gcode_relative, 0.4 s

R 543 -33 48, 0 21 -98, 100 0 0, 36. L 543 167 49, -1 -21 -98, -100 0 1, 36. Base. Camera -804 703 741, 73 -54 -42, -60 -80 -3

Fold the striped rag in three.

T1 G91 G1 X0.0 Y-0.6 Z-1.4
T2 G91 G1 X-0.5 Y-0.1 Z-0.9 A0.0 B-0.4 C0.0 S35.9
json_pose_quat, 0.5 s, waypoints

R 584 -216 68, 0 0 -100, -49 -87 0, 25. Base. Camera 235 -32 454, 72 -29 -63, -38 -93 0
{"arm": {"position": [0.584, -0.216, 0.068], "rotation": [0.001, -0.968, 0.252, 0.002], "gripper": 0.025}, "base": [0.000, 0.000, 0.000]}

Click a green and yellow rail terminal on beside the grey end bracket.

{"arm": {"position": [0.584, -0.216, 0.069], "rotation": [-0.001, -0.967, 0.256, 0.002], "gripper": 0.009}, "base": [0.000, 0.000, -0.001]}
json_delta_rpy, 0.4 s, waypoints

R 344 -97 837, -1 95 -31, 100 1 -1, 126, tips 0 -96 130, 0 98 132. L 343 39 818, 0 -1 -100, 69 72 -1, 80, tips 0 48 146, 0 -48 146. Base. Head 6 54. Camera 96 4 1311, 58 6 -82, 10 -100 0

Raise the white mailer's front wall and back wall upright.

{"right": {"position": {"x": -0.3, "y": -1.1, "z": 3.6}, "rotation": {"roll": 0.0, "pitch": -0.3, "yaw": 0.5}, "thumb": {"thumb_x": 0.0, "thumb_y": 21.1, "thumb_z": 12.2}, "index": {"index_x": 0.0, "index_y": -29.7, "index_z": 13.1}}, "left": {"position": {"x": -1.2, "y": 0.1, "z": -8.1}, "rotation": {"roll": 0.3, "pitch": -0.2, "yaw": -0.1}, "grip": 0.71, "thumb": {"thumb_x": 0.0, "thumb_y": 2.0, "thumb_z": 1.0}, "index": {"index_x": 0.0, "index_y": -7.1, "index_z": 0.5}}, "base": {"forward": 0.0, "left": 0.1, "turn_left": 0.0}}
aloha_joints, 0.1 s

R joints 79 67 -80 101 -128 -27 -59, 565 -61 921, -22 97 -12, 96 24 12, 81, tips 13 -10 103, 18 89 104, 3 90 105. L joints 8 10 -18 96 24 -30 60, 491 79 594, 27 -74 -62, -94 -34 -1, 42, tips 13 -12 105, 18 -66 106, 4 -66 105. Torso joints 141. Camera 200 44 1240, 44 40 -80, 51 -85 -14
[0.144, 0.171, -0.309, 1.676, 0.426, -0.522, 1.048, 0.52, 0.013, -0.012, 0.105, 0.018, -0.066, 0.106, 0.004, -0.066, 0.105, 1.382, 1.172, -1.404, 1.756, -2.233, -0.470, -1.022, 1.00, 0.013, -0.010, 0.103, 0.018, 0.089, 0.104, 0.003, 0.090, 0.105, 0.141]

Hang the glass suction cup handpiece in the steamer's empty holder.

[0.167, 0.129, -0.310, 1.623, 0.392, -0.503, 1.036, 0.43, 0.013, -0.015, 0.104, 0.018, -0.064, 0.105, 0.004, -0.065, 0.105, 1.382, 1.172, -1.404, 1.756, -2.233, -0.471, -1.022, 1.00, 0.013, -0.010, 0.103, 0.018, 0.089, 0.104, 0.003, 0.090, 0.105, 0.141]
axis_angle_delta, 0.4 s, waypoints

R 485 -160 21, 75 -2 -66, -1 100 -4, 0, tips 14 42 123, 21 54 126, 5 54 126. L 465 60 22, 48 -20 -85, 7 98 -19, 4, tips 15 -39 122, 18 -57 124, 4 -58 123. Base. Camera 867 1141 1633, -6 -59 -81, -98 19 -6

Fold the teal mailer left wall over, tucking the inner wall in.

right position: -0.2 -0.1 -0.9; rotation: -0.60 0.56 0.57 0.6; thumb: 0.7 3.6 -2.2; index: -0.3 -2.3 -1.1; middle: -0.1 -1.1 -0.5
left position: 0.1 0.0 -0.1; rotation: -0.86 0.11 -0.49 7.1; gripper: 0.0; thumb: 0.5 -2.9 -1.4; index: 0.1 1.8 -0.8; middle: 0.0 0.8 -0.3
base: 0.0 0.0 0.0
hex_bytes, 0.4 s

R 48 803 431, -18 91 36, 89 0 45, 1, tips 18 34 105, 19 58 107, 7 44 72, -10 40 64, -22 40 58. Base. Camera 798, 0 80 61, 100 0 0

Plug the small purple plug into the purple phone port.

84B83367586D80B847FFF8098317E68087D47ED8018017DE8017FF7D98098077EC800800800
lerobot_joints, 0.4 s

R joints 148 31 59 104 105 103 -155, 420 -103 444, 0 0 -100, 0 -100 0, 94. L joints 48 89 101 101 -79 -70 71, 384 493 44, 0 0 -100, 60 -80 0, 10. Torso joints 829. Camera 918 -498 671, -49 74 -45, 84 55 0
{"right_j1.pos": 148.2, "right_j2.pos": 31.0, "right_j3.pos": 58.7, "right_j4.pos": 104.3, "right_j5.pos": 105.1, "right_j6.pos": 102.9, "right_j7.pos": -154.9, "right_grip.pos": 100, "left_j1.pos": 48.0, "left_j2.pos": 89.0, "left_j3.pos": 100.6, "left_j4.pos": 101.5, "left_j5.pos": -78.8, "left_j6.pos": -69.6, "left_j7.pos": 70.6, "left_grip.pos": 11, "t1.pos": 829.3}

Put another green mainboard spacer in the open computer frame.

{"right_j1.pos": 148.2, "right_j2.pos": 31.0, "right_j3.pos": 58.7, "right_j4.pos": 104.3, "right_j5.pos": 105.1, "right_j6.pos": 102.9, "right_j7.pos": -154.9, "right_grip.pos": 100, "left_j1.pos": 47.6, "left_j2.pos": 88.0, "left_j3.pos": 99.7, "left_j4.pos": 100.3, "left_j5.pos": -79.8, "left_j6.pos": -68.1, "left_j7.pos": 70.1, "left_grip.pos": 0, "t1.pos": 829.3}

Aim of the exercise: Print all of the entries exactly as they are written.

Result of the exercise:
gcode_relative, 0.4 s

R 543 -33 48, 0 21 -98, 100 0 0, 36. L 543 167 49, -1 -21 -98, -100 0 1, 36. Base. Camera -804 703 741, 73 -54 -42, -60 -80 -3

Fold the striped rag in three.

T1 G91 G1 X0.0 Y-0.6 Z-1.4
T2 G91 G1 X-0.5 Y-0.1 Z-0.9 A0.0 B-0.4 C0.0 S35.9
json_pose_quat, 0.5 s, waypoints

R 584 -216 68, 0 0 -100, -49 -87 0, 25. Base. Camera 235 -32 454, 72 -29 -63, -38 -93 0
{"arm": {"position": [0.584, -0.216, 0.068], "rotation": [0.001, -0.968, 0.252, 0.002], "gripper": 0.025}, "base": [0.000, 0.000, 0.000]}

Click a green and yellow rail terminal on beside the grey end bracket.

{"arm": {"position": [0.584, -0.216, 0.069], "rotation": [-0.001, -0.967, 0.256, 0.002], "gripper": 0.009}, "base": [0.000, 0.000, -0.001]}
json_delta_rpy, 0.4 s, waypoints

R 344 -97 837, -1 95 -31, 100 1 -1, 126, tips 0 -96 130, 0 98 132. L 343 39 818, 0 -1 -100, 69 72 -1, 80, tips 0 48 146, 0 -48 146. Base. Head 6 54. Camera 96 4 1311, 58 6 -82, 10 -100 0

Raise the white mailer's front wall and back wall upright.

{"right": {"position": {"x": -0.3, "y": -1.1, "z": 3.6}, "rotation": {"roll": 0.0, "pitch": -0.3, "yaw": 0.5}, "thumb": {"thumb_x": 0.0, "thumb_y": 21.1, "thumb_z": 12.2}, "index": {"index_x": 0.0, "index_y": -29.7, "index_z": 13.1}}, "left": {"position": {"x": -1.2, "y": 0.1, "z": -8.1}, "rotation": {"roll": 0.3, "pitch": -0.2, "yaw": -0.1}, "grip": 0.71, "thumb": {"thumb_x": 0.0, "thumb_y": 2.0, "thumb_z": 1.0}, "index": {"index_x": 0.0, "index_y": -7.1, "index_z": 0.5}}, "base": {"forward": 0.0, "left": 0.1, "turn_left": 0.0}}
aloha_joints, 0.1 s

R joints 79 67 -80 101 -128 -27 -59, 565 -61 921, -22 97 -12, 96 24 12, 81, tips 13 -10 103, 18 89 104, 3 90 105. L joints 8 10 -18 96 24 -30 60, 491 79 594, 27 -74 -62, -94 -34 -1, 42, tips 13 -12 105, 18 -66 106, 4 -66 105. Torso joints 141. Camera 200 44 1240, 44 40 -80, 51 -85 -14
[0.144, 0.171, -0.309, 1.676, 0.426, -0.522, 1.048, 0.52, 0.013, -0.012, 0.105, 0.018, -0.066, 0.106, 0.004, -0.066, 0.105, 1.382, 1.172, -1.404, 1.756, -2.233, -0.470, -1.022, 1.00, 0.013, -0.010, 0.103, 0.018, 0.089, 0.104, 0.003, 0.090, 0.105, 0.141]

Hang the glass suction cup handpiece in the steamer's empty holder.

[0.167, 0.129, -0.310, 1.623, 0.392, -0.503, 1.036, 0.43, 0.013, -0.015, 0.104, 0.018, -0.064, 0.105, 0.004, -0.065, 0.105, 1.382, 1.172, -1.404, 1.756, -2.233, -0.471, -1.022, 1.00, 0.013, -0.010, 0.103, 0.018, 0.089, 0.104, 0.003, 0.090, 0.105, 0.141]
axis_angle_delta, 0.4 s, waypoints

R 485 -160 21, 75 -2 -66, -1 100 -4, 0, tips 14 42 123, 21 54 126, 5 54 126. L 465 60 22, 48 -20 -85, 7 98 -19, 4, tips 15 -39 122, 18 -57 124, 4 -58 123. Base. Camera 867 1141 1633, -6 -59 -81, -98 19 -6

Fold the teal mailer left wall over, tucking the inner wall in.

right position: -0.2 -0.1 -0.9; rotation: -0.60 0.56 0.57 0.6; thumb: 0.7 3.6 -2.2; index: -0.3 -2.3 -1.1; middle: -0.1 -1.1 -0.5
left position: 0.1 0.0 -0.1; rotation: -0.86 0.11 -0.49 7.1; gripper: 0.0; thumb: 0.5 -2.9 -1.4; index: 0.1 1.8 -0.8; middle: 0.0 0.8 -0.3
base: 0.0 0.0 0.0
hex_bytes, 0.4 s

R 48 803 431, -18 91 36, 89 0 45, 1, tips 18 34 105, 19 58 107, 7 44 72, -10 40 64, -22 40 58. Base. Camera 798, 0 80 61, 100 0 0

Plug the small purple plug into the purple phone port.

84B83367586D80B847FFF8098317E68087D47ED8018017DE8017FF7D98098077EC800800800
lerobot_joints, 0.4 s

R joints 148 31 59 104 105 103 -155, 420 -103 444, 0 0 -100, 0 -100 0, 94. L joints 48 89 101 101 -79 -70 71, 384 493 44, 0 0 -100, 60 -80 0, 10. Torso joints 829. Camera 918 -498 671, -49 74 -45, 84 55 0
{"right_j1.pos": 148.2, "right_j2.pos": 31.0, "right_j3.pos": 58.7, "right_j4.pos": 104.3, "right_j5.pos": 105.1, "right_j6.pos": 102.9, "right_j7.pos": -154.9, "right_grip.pos": 100, "left_j1.pos": 48.0, "left_j2.pos": 89.0, "left_j3.pos": 100.6, "left_j4.pos": 101.5, "left_j5.pos": -78.8, "left_j6.pos": -69.6, "left_j7.pos": 70.6, "left_grip.pos": 11, "t1.pos": 829.3}

Put another green mainboard spacer in the open computer frame.

{"right_j1.pos": 148.2, "right_j2.pos": 31.0, "right_j3.pos": 58.7, "right_j4.pos": 104.3, "right_j5.pos": 105.1, "right_j6.pos": 102.9, "right_j7.pos": -154.9, "right_grip.pos": 100, "left_j1.pos": 47.6, "left_j2.pos": 88.0, "left_j3.pos": 99.7, "left_j4.pos": 100.3, "left_j5.pos": -79.8, "left_j6.pos": -68.1, "left_j7.pos": 70.1, "left_grip.pos": 0, "t1.pos": 829.3}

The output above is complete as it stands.